Established in 2012 by Stechmann, Estech Magnetics has a rich history in water tower and industrial coatings engineering, extending back 20 years. It has solved fastening challenges with a range of magnetic products, eight patents and a list of international project successes. Cables, conduit and antennas are now able to be installed with confidence and coolness using innovative rare-Earth magnetic designs, says Stechmann, who got started in the water industry when he was a civil and environmental engineering student at the University of Missouri Columbia.

After climbing nearly 1,000 water towers, he was tired of getting tangled up in loose cables and being scratched on the bolted antennas that were fastened directly to access ladders.

He discovered an “open-secret in the industry,” the popularity of an installation practice that violates a host of OSHA codes. For safety and structural reasons, regulations call for a minimum 7-inch clearance of any obstruction away from tower ladders, including the welded standoff bracket.

In 2010, one of Stechmann’s customers, who had been cited for cables being fastened to a water tower ladder, asked him for an alternative solution. Welding the brackets to a tower shell turned out to be too expensive, so he turned to magnets to create his first system to fasten cables to water tower structural steel.

The success of that first installation led him on a course to design larger brackets and allow for variable water tank curvatures. It was immediately evident that the benefits of the rare-Earth magnetic power would help alleviate poor installations and extend to other opportunities like monopole and small cell applications.

Ranging from the four magnet Talon1 to the “world record magnetic corral” HaloMAG, “tower owners and A/E firms alike are now insisting on magnetic applications,” says Stechmann.

The Differentiator

Estech uses neodymium rare earth magnets, instead of ceramic-style magnets, which are about 1.25 inches in diameter and have about 50 pounds of pull force vertically. “With the neodymium rare earth magnets, we’re able to get a tighter footprint and meet the tangency of water tower curved surfaces to make sure that the magnet is making full contact with the surface,” Kaylee Stechmann, Vice President at Estech, told Inside Towers.

Every batch of magnet and bracket design goes through a rigorous testing program to record observed shear and vertical forces. Aspects that affect the reaction force of a magnet include: steel thickness, coating thickness, temperature and coefficient of friction. Estech understands these variables and is able to use real-world testing with 3D modeling to meet or exceed TIA specifications on applicable products.
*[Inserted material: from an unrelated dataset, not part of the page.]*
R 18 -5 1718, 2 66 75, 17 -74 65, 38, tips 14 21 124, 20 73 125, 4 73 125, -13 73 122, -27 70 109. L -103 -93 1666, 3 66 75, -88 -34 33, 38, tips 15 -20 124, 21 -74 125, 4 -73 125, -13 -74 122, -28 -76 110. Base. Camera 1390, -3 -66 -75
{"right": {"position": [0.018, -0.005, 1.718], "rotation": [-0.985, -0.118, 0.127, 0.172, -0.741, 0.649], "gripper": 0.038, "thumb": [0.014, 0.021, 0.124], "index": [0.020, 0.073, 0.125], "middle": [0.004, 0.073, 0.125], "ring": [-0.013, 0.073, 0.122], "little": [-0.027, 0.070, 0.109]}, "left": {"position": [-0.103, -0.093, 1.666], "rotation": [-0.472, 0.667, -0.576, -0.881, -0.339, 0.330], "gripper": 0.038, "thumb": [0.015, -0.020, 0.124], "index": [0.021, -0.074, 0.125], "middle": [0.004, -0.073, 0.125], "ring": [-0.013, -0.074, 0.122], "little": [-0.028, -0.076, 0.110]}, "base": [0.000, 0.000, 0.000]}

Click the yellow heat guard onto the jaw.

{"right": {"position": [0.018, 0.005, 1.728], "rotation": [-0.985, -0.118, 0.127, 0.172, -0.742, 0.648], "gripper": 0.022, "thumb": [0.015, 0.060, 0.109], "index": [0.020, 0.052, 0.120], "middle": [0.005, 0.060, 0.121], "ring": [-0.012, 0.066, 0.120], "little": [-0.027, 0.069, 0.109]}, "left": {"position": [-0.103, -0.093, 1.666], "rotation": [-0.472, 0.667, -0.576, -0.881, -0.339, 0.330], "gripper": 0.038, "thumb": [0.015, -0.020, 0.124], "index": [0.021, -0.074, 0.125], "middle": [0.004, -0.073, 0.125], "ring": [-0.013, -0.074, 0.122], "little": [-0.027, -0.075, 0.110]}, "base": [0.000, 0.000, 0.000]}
“With an expected 30-year life span we classify our products as a permanent fastening solution, comparable to a welded solution,” Kaylee says.

One of the first design quandaries that Eric faced was the need to meet the curvature of steel on tower legs, sidewalls and roofs. If a bracket does not accommodate for these convex and concave arcs, the magnets will not sit level to the steel and will not realize their magnetic potential. With this in mind, Eric applied for his first patent in 2013, which describes the ability to meet curved steel tangency by permanently hydraulic pressing each bracket custom-tuned to a reported diameter. This is the Talon Bracket.

However, the industry was in great need for a magnetic bracket that did not require any measuring or reporting, says Eric. Crews were so busy during the summer of 2020 he was told that visiting a tower site for diameter measurement was not feasible. So, he got to work again and designed the “head-turning and metal-twisting” TalonFLEX system.

The FLEX design allows magnetic brackets to be “stockable” and “grab-and-go” with the exterior magnetic pads pivoting on axis to conform to any curve, convex or concave, that an installer could happen upon. The FLEX design is cut out of a single piece of stainless steel with a ½ million-dollar CNC laser reducing PIM interference by eliminating additional parts needed to create a traditional hinging system.

“The FLEX technology now makes our products entirely flexible. Out of the box, they automatically form to and conform to any diameter on a water tower,” Kaylee says.

“We really pride ourselves on listening to our customers,” Kaylee says. “We’ve always been very hands-on with installations, working in the field with crews or doing installations ourselves to ensure efficient product designs for the industry.”

Estech focuses on a full range of magnetic systems that covers the fastening of every aspect of a water tower colocation project. To attach antennas to the tower, Estech features the Sidewall Antenna Bracket, TripodMAX and the HaloMAG™ Magnetic Roof Corral System. Bracket size and magnet quantity increase proportionality to ensure that they are in compliance with the loading parameters. Larger brackets are reviewed by a third-party engineering firm and PE stamped to verify compliance with TIA 222, Rev. H.

Released in 2022, the HaloMAG™ system is a fully engineered magnetic structure that is used as a communications real estate fastening system for water tower roofs. The magnetic bracketing system currently ranges from 15 feet wide to 35 feet wide and features approximately 1,500 to 2,000 high-strength rare-earth magnets each. That’s a combined ideal vertical pulling force over 100,000 pounds.

“The entire water tower structure gets a structural analysis to ensure that it can accommodate the full build-out under environmental loading,” Kaylee says. “And the entire HaloMAG™ structure with the magnetic feet gets a mount analysis by a third-party engineering firm to ensure that we have the correct magnetic loading, and that all of our structural components are in compliance.” The 35-foot wide version has been reviewed to hold several carriers,” Kaylee says.

You may be wondering how such powerful magnetic systems are placed, positioned and removed with control. The answer is the Hoverbolt™ system, a series of threaded bolts with softened tips that are able to keep the magnets off the tower with only 1% power until the bolts are unthreaded, allowing the magnetic pads to come into full contact with the steel surface. Reversing the procedure will allow the bracket to dismount with command and control.

The future looks bright for Estech, says the Stechmanns. It will be building a new facility later this year, and it will be adding more personnel. The addition of a fiber optic laser will allow it to laser cut its parts and perform all its fabrication in-house.

“Our company was really born out of the need to protect water tower structures and, by extension, our water supply,” Kaylee says. “Then it turned into a fantastic solution for the telecom industry, because we’re saving time on labor and eliminating the need for expensive welding and burn repairs.”